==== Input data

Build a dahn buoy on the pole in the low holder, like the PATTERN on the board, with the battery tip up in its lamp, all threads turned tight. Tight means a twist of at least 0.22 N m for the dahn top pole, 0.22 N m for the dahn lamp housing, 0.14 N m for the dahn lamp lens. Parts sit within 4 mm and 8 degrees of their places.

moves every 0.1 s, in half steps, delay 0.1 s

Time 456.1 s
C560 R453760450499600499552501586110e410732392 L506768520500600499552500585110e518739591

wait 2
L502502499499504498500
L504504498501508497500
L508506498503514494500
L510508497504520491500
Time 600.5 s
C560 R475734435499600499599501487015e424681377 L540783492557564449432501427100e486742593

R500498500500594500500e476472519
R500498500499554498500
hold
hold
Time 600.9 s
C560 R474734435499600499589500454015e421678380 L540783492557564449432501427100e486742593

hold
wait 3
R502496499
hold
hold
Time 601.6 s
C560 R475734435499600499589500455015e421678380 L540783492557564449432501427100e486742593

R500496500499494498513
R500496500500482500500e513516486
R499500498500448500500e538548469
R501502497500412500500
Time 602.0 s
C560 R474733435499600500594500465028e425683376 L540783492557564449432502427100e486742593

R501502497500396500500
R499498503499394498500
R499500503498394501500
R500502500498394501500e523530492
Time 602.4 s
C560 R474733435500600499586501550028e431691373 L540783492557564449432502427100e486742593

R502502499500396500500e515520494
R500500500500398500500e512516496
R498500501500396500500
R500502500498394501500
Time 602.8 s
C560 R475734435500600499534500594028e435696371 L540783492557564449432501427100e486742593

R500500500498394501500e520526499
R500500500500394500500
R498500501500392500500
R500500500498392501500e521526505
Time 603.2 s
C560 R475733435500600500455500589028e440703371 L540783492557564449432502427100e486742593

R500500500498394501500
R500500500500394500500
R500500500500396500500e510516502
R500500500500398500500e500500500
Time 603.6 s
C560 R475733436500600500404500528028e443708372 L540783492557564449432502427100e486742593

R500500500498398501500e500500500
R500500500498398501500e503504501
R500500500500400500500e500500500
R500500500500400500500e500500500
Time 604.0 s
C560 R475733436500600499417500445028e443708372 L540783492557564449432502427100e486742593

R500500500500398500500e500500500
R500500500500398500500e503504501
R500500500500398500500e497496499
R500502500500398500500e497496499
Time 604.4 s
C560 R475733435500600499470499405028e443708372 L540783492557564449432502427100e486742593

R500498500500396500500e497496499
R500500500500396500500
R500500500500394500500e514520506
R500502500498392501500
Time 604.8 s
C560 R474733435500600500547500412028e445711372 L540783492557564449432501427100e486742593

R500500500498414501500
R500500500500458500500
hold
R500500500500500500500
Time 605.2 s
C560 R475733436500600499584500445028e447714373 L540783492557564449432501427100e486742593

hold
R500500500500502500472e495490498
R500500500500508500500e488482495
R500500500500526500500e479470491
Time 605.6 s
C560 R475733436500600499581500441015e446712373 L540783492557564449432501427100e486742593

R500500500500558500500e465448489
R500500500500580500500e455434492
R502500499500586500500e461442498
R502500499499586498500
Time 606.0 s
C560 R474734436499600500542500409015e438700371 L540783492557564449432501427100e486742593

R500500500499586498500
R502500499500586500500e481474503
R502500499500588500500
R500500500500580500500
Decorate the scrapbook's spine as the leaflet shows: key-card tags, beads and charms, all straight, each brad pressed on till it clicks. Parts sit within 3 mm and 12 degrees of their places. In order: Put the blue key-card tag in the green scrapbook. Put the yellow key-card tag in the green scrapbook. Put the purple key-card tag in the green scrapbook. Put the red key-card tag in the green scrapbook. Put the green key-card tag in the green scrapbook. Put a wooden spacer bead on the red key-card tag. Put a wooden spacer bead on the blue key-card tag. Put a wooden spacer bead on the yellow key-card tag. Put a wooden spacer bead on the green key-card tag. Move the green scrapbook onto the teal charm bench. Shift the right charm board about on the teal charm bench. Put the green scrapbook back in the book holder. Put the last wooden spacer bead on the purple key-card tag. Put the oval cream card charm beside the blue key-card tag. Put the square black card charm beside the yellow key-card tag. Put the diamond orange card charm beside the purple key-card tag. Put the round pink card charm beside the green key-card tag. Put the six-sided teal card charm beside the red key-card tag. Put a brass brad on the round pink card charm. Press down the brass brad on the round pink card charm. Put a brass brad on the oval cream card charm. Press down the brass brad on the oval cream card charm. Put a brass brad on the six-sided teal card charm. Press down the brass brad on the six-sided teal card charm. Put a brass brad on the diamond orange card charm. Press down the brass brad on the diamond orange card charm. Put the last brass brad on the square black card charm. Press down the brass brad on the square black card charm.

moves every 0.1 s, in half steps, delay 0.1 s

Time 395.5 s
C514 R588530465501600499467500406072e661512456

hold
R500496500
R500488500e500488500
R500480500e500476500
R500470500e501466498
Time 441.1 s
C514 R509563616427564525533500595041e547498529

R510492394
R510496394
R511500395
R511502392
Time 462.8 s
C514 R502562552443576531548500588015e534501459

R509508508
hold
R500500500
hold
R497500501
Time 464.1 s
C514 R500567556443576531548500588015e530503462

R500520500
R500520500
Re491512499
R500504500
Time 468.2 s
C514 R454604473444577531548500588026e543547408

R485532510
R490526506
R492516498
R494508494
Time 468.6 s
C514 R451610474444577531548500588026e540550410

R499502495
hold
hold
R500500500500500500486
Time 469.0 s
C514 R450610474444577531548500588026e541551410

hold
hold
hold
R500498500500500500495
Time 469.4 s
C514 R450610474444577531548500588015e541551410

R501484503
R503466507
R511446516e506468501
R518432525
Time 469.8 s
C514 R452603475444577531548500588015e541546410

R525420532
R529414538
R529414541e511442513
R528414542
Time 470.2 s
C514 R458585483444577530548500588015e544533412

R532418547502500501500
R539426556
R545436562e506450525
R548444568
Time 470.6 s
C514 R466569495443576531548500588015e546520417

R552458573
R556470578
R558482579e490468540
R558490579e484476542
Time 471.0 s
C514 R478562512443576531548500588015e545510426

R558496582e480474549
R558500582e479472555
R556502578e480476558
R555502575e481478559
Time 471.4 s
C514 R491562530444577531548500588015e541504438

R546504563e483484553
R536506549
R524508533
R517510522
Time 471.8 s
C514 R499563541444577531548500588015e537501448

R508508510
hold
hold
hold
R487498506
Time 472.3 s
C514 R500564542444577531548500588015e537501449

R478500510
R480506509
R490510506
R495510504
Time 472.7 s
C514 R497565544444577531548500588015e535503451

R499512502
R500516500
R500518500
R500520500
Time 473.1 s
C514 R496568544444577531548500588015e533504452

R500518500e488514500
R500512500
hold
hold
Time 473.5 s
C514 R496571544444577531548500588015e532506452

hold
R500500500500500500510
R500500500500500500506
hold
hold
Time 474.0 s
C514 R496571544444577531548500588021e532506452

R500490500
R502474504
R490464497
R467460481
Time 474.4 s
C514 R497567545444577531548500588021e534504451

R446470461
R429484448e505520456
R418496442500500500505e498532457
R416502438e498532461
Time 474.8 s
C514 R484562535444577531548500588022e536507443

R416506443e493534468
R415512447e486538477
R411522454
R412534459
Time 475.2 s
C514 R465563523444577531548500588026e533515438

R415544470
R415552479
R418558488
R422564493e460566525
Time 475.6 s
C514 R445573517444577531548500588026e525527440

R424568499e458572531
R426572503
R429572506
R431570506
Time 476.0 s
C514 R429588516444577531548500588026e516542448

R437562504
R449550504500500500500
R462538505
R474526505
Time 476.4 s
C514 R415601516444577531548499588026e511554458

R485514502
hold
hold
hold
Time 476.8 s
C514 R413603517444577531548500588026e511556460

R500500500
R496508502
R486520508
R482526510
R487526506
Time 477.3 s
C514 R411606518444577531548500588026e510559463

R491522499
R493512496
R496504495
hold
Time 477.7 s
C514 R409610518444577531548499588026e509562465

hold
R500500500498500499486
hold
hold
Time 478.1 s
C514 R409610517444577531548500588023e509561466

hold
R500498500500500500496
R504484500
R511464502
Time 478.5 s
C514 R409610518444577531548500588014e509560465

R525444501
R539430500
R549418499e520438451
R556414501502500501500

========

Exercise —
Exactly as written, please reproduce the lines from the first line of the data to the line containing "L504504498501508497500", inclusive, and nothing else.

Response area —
Build a dahn buoy on the pole in the low holder, like the PATTERN on the board, with the battery tip up in its lamp, all threads turned tight. Tight means a twist of at least 0.22 N m for the dahn top pole, 0.22 N m for the dahn lamp housing, 0.14 N m for the dahn lamp lens. Parts sit within 4 mm and 8 degrees of their places.

moves every 0.1 s, in half steps, delay 0.1 s

Time 456.1 s
C560 R453760450499600499552501586110e410732392 L506768520500600499552500585110e518739591

wait 2
L502502499499504498500
L504504498501508497500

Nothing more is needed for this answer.